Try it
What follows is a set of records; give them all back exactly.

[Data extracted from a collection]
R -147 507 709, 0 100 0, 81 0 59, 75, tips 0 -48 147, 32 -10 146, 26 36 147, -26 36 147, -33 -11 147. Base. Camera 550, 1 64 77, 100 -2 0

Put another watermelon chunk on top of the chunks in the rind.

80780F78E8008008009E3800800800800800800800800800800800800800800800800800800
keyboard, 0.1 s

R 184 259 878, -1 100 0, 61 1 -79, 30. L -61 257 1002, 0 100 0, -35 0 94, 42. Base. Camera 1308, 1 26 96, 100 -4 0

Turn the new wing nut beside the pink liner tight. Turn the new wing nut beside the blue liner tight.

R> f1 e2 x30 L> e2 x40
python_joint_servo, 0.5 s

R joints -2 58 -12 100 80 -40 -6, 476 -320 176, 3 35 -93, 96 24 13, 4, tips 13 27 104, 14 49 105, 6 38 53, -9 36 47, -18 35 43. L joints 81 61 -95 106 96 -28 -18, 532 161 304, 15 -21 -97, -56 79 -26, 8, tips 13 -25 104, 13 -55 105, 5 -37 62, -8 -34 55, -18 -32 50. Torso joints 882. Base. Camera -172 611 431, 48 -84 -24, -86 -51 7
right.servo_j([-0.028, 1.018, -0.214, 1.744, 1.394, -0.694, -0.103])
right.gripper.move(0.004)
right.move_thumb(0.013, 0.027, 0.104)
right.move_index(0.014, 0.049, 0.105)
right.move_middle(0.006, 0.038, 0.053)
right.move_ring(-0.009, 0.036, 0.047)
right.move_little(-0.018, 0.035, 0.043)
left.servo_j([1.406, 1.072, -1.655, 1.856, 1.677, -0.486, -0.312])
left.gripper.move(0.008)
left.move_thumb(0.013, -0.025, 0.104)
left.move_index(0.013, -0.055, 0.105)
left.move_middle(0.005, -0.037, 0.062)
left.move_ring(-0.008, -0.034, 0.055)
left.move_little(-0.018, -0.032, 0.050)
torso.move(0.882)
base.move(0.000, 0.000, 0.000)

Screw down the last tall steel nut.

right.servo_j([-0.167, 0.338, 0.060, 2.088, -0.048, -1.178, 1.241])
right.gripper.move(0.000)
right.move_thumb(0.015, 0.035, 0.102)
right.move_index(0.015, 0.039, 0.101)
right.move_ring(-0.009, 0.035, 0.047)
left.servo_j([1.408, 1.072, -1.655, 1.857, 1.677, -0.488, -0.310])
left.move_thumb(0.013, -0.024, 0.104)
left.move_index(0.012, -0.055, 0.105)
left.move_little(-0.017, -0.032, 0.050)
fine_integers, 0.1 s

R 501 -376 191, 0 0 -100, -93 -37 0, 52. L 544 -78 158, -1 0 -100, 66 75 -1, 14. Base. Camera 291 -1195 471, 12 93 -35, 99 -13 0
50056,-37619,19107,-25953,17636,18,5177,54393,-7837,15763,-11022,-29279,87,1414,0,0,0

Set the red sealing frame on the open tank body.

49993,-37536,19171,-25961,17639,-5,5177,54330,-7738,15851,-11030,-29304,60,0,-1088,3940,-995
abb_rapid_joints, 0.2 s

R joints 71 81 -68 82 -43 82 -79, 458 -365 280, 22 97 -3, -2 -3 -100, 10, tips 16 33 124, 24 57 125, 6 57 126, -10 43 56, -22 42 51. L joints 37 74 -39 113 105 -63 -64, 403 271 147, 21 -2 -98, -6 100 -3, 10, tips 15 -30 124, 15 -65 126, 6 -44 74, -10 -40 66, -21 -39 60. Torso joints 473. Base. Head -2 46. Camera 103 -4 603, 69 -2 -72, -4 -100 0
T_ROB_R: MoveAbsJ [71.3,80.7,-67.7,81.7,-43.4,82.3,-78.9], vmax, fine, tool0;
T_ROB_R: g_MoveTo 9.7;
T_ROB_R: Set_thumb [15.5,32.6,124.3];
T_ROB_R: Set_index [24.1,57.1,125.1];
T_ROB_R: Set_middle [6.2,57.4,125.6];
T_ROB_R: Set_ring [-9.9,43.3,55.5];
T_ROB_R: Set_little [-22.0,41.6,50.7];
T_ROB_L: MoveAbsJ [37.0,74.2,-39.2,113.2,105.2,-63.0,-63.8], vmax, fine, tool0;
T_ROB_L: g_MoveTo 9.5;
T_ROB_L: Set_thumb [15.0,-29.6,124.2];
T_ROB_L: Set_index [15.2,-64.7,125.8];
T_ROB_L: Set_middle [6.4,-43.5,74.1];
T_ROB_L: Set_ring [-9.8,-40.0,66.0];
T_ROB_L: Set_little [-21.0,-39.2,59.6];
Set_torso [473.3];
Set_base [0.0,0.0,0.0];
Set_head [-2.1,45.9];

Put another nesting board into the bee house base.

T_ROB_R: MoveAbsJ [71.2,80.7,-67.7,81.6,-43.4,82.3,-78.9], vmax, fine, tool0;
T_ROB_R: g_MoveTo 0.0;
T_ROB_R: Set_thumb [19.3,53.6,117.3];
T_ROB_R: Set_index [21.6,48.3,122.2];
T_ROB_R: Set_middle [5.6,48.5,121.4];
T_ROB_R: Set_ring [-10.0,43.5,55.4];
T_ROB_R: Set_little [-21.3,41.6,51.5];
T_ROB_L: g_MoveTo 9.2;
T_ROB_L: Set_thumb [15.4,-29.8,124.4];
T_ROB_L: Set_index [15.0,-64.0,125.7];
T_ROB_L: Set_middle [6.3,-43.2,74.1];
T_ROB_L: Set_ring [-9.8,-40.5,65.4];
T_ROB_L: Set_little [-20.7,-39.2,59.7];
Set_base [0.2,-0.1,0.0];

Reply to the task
R -147 507 709, 0 100 0, 81 0 59, 75, tips 0 -48 147, 32 -10 146, 26 36 147, -26 36 147, -33 -11 147. Base. Camera 550, 1 64 77, 100 -2 0

Put another watermelon chunk on top of the chunks in the rind.

80780F78E8008008009E3800800800800800800800800800800800800800800800800800800
keyboard, 0.1 s

R 184 259 878, -1 100 0, 61 1 -79, 30. L -61 257 1002, 0 100 0, -35 0 94, 42. Base. Camera 1308, 1 26 96, 100 -4 0

Turn the new wing nut beside the pink liner tight. Turn the new wing nut beside the blue liner tight.

R> f1 e2 x30 L> e2 x40
python_joint_servo, 0.5 s

R joints -2 58 -12 100 80 -40 -6, 476 -320 176, 3 35 -93, 96 24 13, 4, tips 13 27 104, 14 49 105, 6 38 53, -9 36 47, -18 35 43. L joints 81 61 -95 106 96 -28 -18, 532 161 304, 15 -21 -97, -56 79 -26, 8, tips 13 -25 104, 13 -55 105, 5 -37 62, -8 -34 55, -18 -32 50. Torso joints 882. Base. Camera -172 611 431, 48 -84 -24, -86 -51 7
right.servo_j([-0.028, 1.018, -0.214, 1.744, 1.394, -0.694, -0.103])
right.gripper.move(0.004)
right.move_thumb(0.013, 0.027, 0.104)
right.move_index(0.014, 0.049, 0.105)
right.move_middle(0.006, 0.038, 0.053)
right.move_ring(-0.009, 0.036, 0.047)
right.move_little(-0.018, 0.035, 0.043)
left.servo_j([1.406, 1.072, -1.655, 1.856, 1.677, -0.486, -0.312])
left.gripper.move(0.008)
left.move_thumb(0.013, -0.025, 0.104)
left.move_index(0.013, -0.055, 0.105)
left.move_middle(0.005, -0.037, 0.062)
left.move_ring(-0.008, -0.034, 0.055)
left.move_little(-0.018, -0.032, 0.050)
torso.move(0.882)
base.move(0.000, 0.000, 0.000)

Screw down the last tall steel nut.

right.servo_j([-0.167, 0.338, 0.060, 2.088, -0.048, -1.178, 1.241])
right.gripper.move(0.000)
right.move_thumb(0.015, 0.035, 0.102)
right.move_index(0.015, 0.039, 0.101)
right.move_ring(-0.009, 0.035, 0.047)
left.servo_j([1.408, 1.072, -1.655, 1.857, 1.677, -0.488, -0.310])
left.move_thumb(0.013, -0.024, 0.104)
left.move_index(0.012, -0.055, 0.105)
left.move_little(-0.017, -0.032, 0.050)
fine_integers, 0.1 s

R 501 -376 191, 0 0 -100, -93 -37 0, 52. L 544 -78 158, -1 0 -100, 66 75 -1, 14. Base. Camera 291 -1195 471, 12 93 -35, 99 -13 0
50056,-37619,19107,-25953,17636,18,5177,54393,-7837,15763,-11022,-29279,87,1414,0,0,0

Set the red sealing frame on the open tank body.

49993,-37536,19171,-25961,17639,-5,5177,54330,-7738,15851,-11030,-29304,60,0,-1088,3940,-995
abb_rapid_joints, 0.2 s

R joints 71 81 -68 82 -43 82 -79, 458 -365 280, 22 97 -3, -2 -3 -100, 10, tips 16 33 124, 24 57 125, 6 57 126, -10 43 56, -22 42 51. L joints 37 74 -39 113 105 -63 -64, 403 271 147, 21 -2 -98, -6 100 -3, 10, tips 15 -30 124, 15 -65 126, 6 -44 74, -10 -40 66, -21 -39 60. Torso joints 473. Base. Head -2 46. Camera 103 -4 603, 69 -2 -72, -4 -100 0
T_ROB_R: MoveAbsJ [71.3,80.7,-67.7,81.7,-43.4,82.3,-78.9], vmax, fine, tool0;
T_ROB_R: g_MoveTo 9.7;
T_ROB_R: Set_thumb [15.5,32.6,124.3];
T_ROB_R: Set_index [24.1,57.1,125.1];
T_ROB_R: Set_middle [6.2,57.4,125.6];
T_ROB_R: Set_ring [-9.9,43.3,55.5];
T_ROB_R: Set_little [-22.0,41.6,50.7];
T_ROB_L: MoveAbsJ [37.0,74.2,-39.2,113.2,105.2,-63.0,-63.8], vmax, fine, tool0;
T_ROB_L: g_MoveTo 9.5;
T_ROB_L: Set_thumb [15.0,-29.6,124.2];
T_ROB_L: Set_index [15.2,-64.7,125.8];
T_ROB_L: Set_middle [6.4,-43.5,74.1];
T_ROB_L: Set_ring [-9.8,-40.0,66.0];
T_ROB_L: Set_little [-21.0,-39.2,59.6];
Set_torso [473.3];
Set_base [0.0,0.0,0.0];
Set_head [-2.1,45.9];

Put another nesting board into the bee house base.

T_ROB_R: MoveAbsJ [71.2,80.7,-67.7,81.6,-43.4,82.3,-78.9], vmax, fine, tool0;
T_ROB_R: g_MoveTo 0.0;
T_ROB_R: Set_thumb [19.3,53.6,117.3];
T_ROB_R: Set_index [21.6,48.3,122.2];
T_ROB_R: Set_middle [5.6,48.5,121.4];
T_ROB_R: Set_ring [-10.0,43.5,55.4];
T_ROB_R: Set_little [-21.3,41.6,51.5];
T_ROB_L: g_MoveTo 9.2;
T_ROB_L: Set_thumb [15.4,-29.8,124.4];
T_ROB_L: Set_index [15.0,-64.0,125.7];
T_ROB_L: Set_middle [6.3,-43.2,74.1];
T_ROB_L: Set_ring [-9.8,-40.5,65.4];
T_ROB_L: Set_little [-20.7,-39.2,59.7];
Set_base [0.2,-0.1,0.0];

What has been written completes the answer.